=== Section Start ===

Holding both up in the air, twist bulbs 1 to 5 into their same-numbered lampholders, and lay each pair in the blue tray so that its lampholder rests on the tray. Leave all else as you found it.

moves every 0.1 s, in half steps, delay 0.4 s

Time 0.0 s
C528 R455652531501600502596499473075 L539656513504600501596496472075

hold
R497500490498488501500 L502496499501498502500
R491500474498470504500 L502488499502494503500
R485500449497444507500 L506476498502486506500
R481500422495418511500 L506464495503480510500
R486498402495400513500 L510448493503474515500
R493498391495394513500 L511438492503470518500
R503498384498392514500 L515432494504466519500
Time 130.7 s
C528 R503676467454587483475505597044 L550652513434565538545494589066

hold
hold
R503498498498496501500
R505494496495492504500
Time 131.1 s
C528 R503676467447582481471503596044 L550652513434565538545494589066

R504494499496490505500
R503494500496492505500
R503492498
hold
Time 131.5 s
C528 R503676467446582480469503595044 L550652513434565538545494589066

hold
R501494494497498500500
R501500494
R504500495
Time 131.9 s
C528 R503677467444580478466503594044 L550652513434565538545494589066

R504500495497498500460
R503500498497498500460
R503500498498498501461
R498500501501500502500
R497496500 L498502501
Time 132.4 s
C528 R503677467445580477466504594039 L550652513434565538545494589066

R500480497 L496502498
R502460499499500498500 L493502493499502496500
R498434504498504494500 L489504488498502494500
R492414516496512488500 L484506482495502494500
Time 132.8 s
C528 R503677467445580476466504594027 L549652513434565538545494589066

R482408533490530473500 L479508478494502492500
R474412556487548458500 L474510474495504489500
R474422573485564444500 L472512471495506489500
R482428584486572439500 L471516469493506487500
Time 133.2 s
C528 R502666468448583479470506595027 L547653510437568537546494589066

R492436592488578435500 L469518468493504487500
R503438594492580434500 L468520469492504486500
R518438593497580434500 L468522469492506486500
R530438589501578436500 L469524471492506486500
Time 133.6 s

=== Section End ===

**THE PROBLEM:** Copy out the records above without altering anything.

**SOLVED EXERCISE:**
Holding both up in the air, twist bulbs 1 to 5 into their same-numbered lampholders, and lay each pair in the blue tray so that its lampholder rests on the tray. Leave all else as you found it.

moves every 0.1 s, in half steps, delay 0.4 s

Time 0.0 s
C528 R455652531501600502596499473075 L539656513504600501596496472075

hold
R497500490498488501500 L502496499501498502500
R491500474498470504500 L502488499502494503500
R485500449497444507500 L506476498502486506500
R481500422495418511500 L506464495503480510500
R486498402495400513500 L510448493503474515500
R493498391495394513500 L511438492503470518500
R503498384498392514500 L515432494504466519500
Time 130.7 s
C528 R503676467454587483475505597044 L550652513434565538545494589066

hold
hold
R503498498498496501500
R505494496495492504500
Time 131.1 s
C528 R503676467447582481471503596044 L550652513434565538545494589066

R504494499496490505500
R503494500496492505500
R503492498
hold
Time 131.5 s
C528 R503676467446582480469503595044 L550652513434565538545494589066

hold
R501494494497498500500
R501500494
R504500495
Time 131.9 s
C528 R503677467444580478466503594044 L550652513434565538545494589066

R504500495497498500460
R503500498497498500460
R503500498498498501461
R498500501501500502500
R497496500 L498502501
Time 132.4 s
C528 R503677467445580477466504594039 L550652513434565538545494589066

R500480497 L496502498
R502460499499500498500 L493502493499502496500
R498434504498504494500 L489504488498502494500
R492414516496512488500 L484506482495502494500
Time 132.8 s
C528 R503677467445580476466504594027 L549652513434565538545494589066

R482408533490530473500 L479508478494502492500
R474412556487548458500 L474510474495504489500
R474422573485564444500 L472512471495506489500
R482428584486572439500 L471516469493506487500
Time 133.2 s
C528 R502666468448583479470506595027 L547653510437568537546494589066

R492436592488578435500 L469518468493504487500
R503438594492580434500 L468520469492504486500
R518438593497580434500 L468522469492506486500
R530438589501578436500 L469524471492506486500
Time 133.6 s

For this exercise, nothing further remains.